This is a famous passage in The Great Transformation. What exactly does it mean? Who says that land, labor, and money are commodities, anyway? That is a question that is not so easy to answer. The word commodity apparently derives from the Latin verb commodo: 1) to make fit, adapt, accommodate; Pliny 2) to adapt oneself to suit another person, to please, oblige, serve. (Cassell’s Latin Dictionary, 1959).
Aristotle doesn’t talk about commodities. He talks about necessaries (αναγκαιων) of life, “for no man can live well, or indeed live at all, unless he is provided with necessaries.” (Politics, 253b25). Adam Smith starts out the introduction to The Wealth of Nations in the same way: “The annual labour of every nation is the fund which originally supplies it with all the necessaries and conveniences of life which it annually consumes, and which consist either in the immediate produce of that labour, or in what is purchased with that produce from other nations.” Smith’s first mention of the word commodity is in Chapter IV, “Of the Origin and Use of Money”, where he says, “One man, we shall suppose, has more of a certain commodity than he himself has occasion for, while another has less.”

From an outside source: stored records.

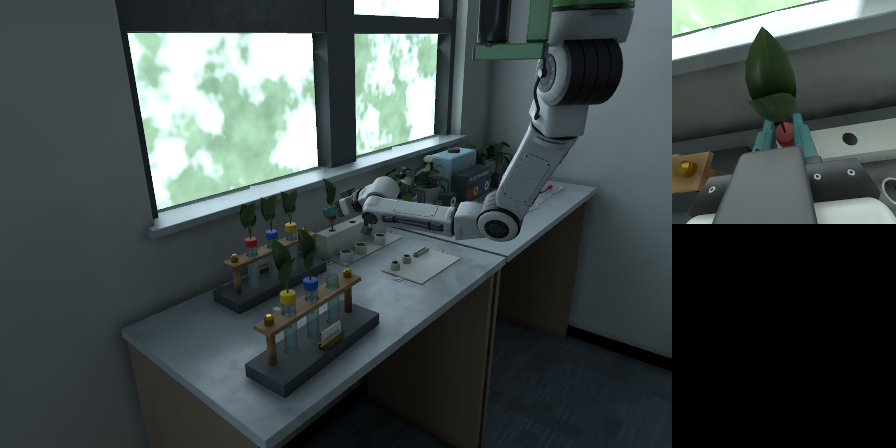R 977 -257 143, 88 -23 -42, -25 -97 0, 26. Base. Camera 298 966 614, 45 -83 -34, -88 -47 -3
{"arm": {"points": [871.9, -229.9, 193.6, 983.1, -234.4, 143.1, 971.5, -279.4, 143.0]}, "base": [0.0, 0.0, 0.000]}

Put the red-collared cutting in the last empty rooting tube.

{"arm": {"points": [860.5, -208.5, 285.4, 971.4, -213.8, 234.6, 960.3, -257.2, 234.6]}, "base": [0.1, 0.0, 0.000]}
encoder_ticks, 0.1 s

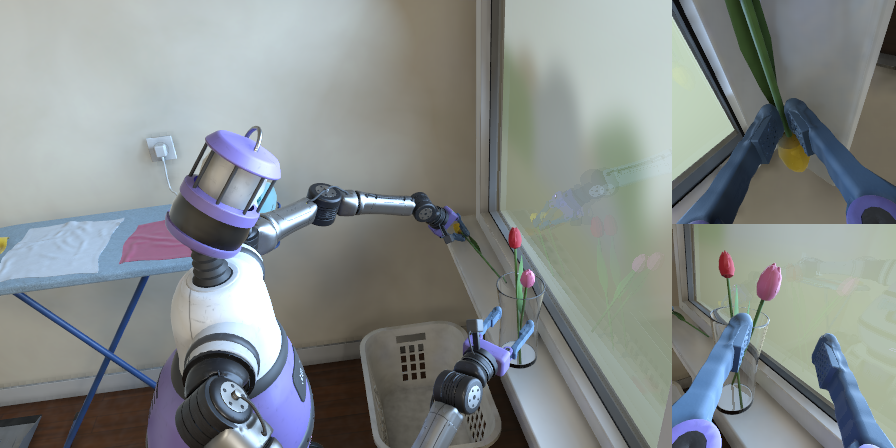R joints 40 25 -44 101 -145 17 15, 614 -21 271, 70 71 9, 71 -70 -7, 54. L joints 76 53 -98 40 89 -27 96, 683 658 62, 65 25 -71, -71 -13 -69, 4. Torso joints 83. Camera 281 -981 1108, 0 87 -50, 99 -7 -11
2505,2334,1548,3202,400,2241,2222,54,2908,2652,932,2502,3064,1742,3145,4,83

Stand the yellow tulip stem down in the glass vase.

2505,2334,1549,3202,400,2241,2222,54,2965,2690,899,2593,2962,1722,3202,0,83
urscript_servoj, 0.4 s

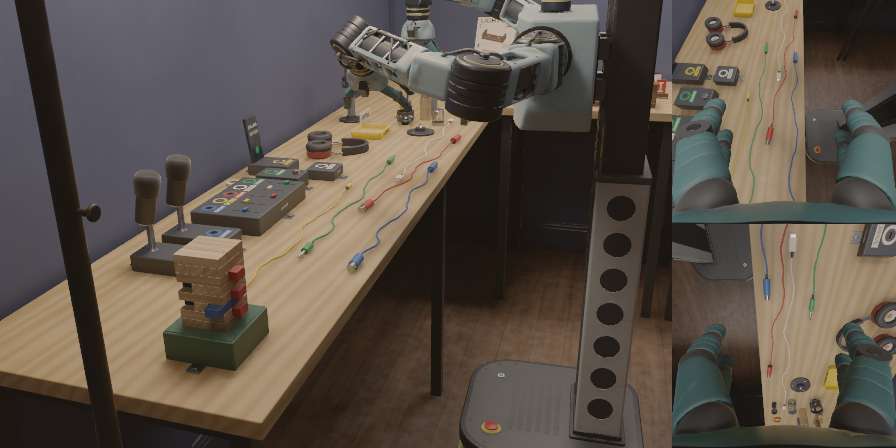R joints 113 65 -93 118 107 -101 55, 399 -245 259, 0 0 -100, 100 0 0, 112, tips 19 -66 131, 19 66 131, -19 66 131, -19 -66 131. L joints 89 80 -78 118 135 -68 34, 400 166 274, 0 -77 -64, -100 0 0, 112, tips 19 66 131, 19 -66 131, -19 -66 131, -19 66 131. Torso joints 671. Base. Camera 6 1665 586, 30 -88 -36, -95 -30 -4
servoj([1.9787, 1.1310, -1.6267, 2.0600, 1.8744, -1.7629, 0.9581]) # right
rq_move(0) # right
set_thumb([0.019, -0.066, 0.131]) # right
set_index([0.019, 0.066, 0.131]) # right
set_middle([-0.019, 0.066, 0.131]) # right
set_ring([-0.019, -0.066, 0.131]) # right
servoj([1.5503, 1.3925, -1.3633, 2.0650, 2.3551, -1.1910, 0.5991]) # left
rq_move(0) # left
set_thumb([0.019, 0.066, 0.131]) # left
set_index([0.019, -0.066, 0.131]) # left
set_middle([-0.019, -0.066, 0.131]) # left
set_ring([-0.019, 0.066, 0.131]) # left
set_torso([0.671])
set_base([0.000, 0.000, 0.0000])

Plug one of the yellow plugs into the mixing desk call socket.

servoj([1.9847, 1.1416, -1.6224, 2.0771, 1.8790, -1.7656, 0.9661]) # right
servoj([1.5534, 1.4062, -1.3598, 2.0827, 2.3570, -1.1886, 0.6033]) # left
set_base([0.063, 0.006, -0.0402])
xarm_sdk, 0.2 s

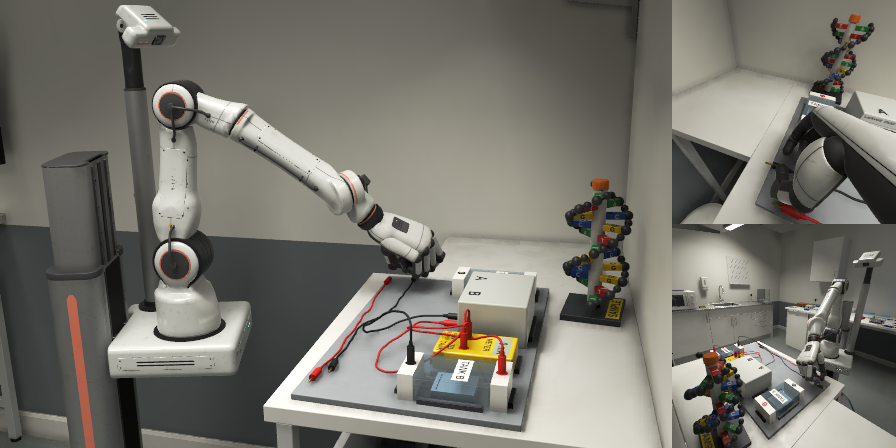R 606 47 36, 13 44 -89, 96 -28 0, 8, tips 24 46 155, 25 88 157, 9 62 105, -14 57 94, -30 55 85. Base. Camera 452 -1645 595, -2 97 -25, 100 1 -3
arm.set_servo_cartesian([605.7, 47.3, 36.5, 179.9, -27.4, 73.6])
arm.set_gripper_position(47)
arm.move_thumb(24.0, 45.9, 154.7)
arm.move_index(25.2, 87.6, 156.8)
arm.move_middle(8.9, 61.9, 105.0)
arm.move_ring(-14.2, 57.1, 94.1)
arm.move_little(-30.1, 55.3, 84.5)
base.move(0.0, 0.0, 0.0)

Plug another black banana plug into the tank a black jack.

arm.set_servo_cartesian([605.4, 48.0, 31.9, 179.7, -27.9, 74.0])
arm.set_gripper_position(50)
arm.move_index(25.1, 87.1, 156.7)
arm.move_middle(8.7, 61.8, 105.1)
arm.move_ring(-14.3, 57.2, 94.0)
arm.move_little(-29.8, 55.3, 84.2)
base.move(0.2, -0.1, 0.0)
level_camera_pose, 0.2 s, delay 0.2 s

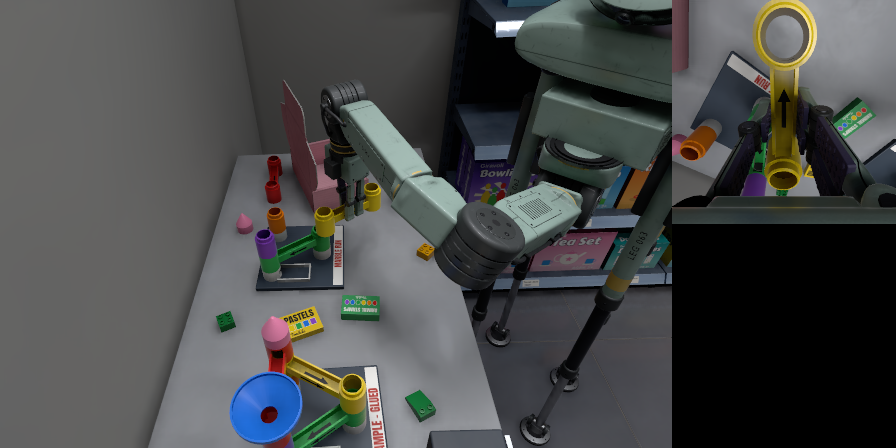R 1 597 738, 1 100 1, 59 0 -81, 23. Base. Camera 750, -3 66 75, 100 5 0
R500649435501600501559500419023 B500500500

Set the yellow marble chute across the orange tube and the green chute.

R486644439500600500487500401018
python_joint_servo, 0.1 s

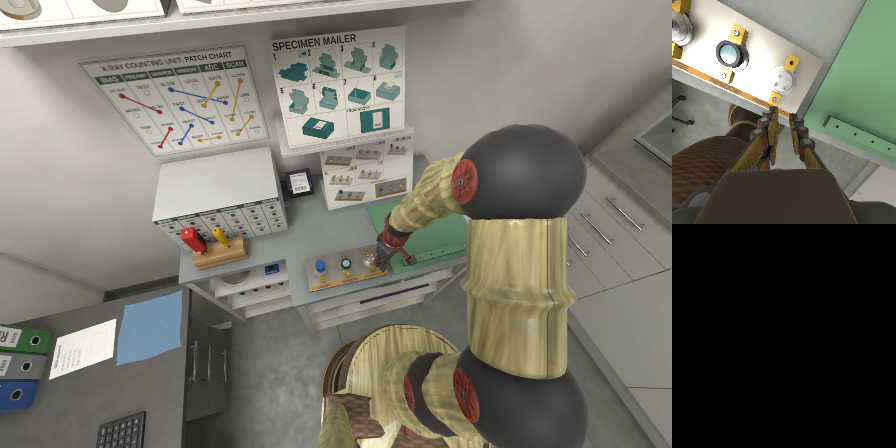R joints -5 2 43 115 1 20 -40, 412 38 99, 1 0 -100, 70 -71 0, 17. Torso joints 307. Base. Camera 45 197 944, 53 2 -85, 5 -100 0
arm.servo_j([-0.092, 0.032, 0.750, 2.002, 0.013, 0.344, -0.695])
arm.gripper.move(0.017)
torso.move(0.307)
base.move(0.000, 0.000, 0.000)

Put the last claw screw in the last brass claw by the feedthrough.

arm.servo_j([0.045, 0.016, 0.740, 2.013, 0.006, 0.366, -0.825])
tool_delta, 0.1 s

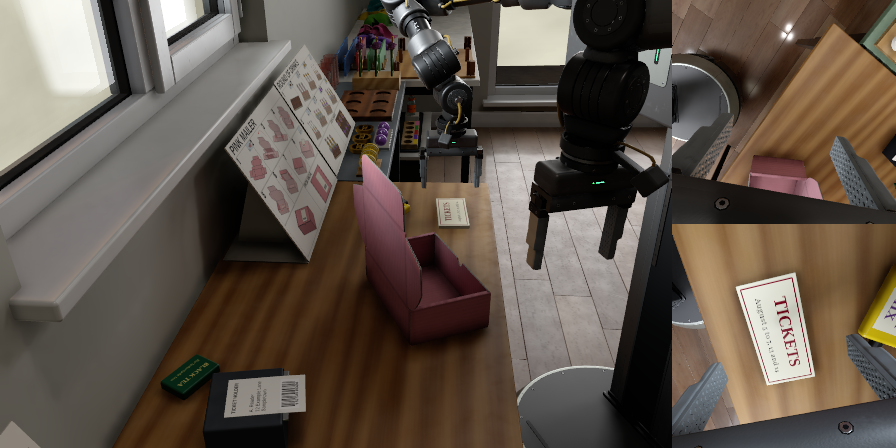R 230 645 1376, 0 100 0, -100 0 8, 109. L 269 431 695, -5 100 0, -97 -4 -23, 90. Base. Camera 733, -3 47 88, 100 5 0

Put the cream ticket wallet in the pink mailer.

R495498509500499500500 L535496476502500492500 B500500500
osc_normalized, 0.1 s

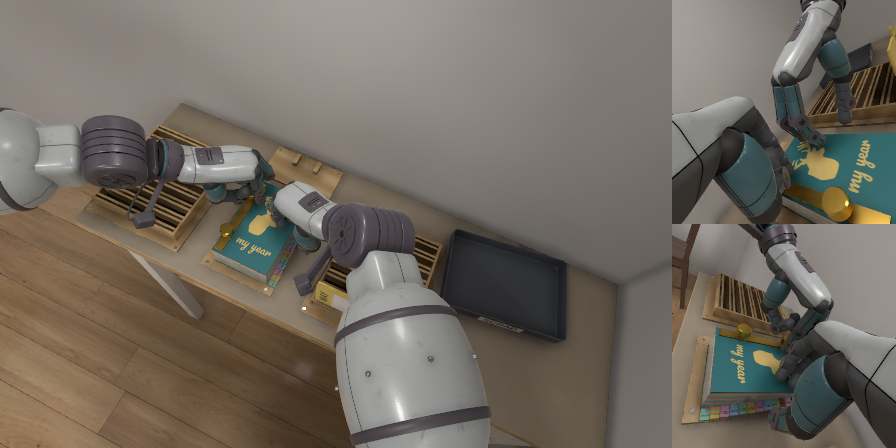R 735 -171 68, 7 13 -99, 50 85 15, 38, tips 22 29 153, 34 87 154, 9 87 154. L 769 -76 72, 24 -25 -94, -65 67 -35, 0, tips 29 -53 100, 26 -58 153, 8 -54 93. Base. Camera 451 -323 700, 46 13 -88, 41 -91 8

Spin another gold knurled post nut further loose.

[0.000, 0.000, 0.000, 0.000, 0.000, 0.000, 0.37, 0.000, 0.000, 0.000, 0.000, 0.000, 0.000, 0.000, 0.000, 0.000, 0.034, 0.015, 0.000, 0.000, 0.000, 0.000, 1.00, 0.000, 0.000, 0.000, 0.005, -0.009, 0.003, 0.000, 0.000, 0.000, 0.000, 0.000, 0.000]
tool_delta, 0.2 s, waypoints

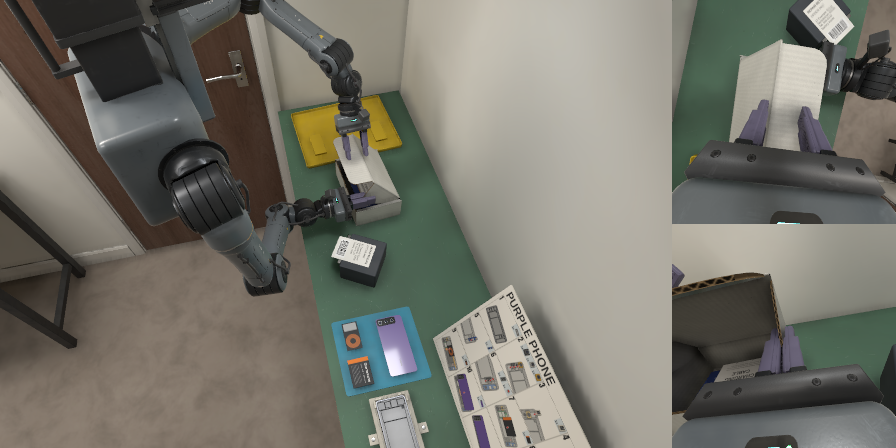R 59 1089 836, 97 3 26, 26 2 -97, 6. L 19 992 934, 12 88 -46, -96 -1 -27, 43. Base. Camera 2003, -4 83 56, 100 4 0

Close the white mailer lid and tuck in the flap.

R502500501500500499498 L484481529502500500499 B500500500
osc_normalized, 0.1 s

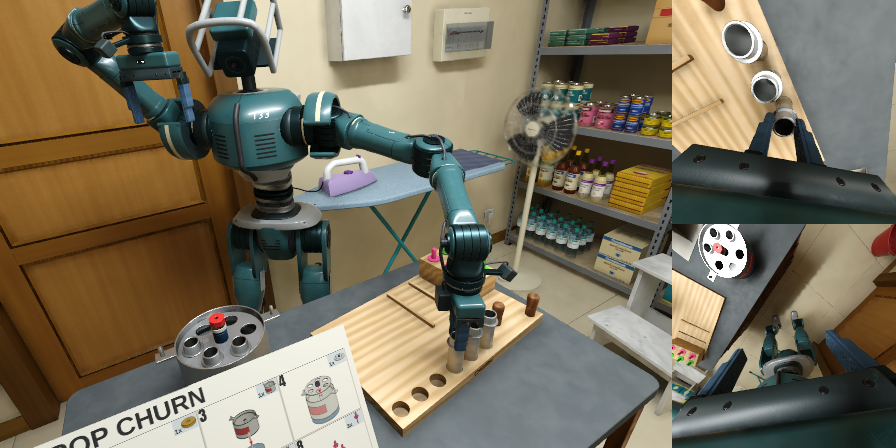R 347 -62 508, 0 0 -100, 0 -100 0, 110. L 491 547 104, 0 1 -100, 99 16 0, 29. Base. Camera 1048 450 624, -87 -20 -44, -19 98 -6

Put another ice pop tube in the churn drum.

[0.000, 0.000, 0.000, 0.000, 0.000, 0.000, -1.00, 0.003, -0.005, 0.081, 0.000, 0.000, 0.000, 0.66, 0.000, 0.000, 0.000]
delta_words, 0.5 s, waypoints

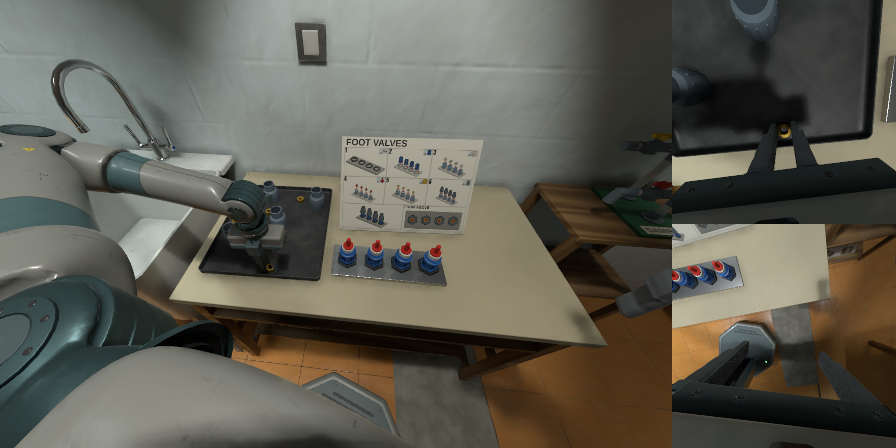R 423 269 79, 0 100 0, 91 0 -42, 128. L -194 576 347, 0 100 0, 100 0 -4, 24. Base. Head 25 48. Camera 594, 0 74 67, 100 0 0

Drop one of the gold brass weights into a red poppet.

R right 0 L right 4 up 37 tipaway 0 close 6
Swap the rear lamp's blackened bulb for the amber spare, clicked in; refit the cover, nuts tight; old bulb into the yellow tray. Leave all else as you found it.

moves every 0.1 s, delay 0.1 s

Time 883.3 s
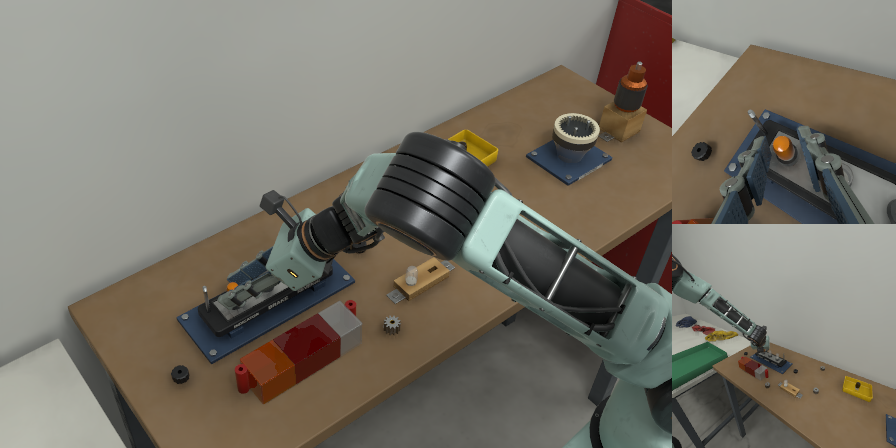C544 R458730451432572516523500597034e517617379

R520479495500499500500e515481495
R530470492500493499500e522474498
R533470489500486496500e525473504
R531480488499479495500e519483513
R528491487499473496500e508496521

Ricardo likewise starts out The Principles of Political Economy and Taxation in Chapter 1 with the words, “The value of a commodity, or the quantity of any other commodity for which it will exchange, depends on the relative quantity of labour which is necessary for its production, and not the greater or less compensation which is paid for that labor.” He goes on to say “Possessing utility, commodities derive their exchangeable value from two sources: from their scarcity, and from the quantity of labour required to obtain them.”
The first chapter of Marx’s Capital, Volume I, is entitled “Commodities”. He quotes himself from the Critique of Political Economy, to the effect that “The wealth of those societies in which the capitalist mode of production prevails, presents itself as “an immense accumulation of commodities”, its unit being a single commodity. Our investigation must therefore begin with the analysis of commodities.” And what are commodities, according to Marx? He says “A commodity is, in the first place, an object outside us, a thing that by its properties satisfies human wants of some sort or another.”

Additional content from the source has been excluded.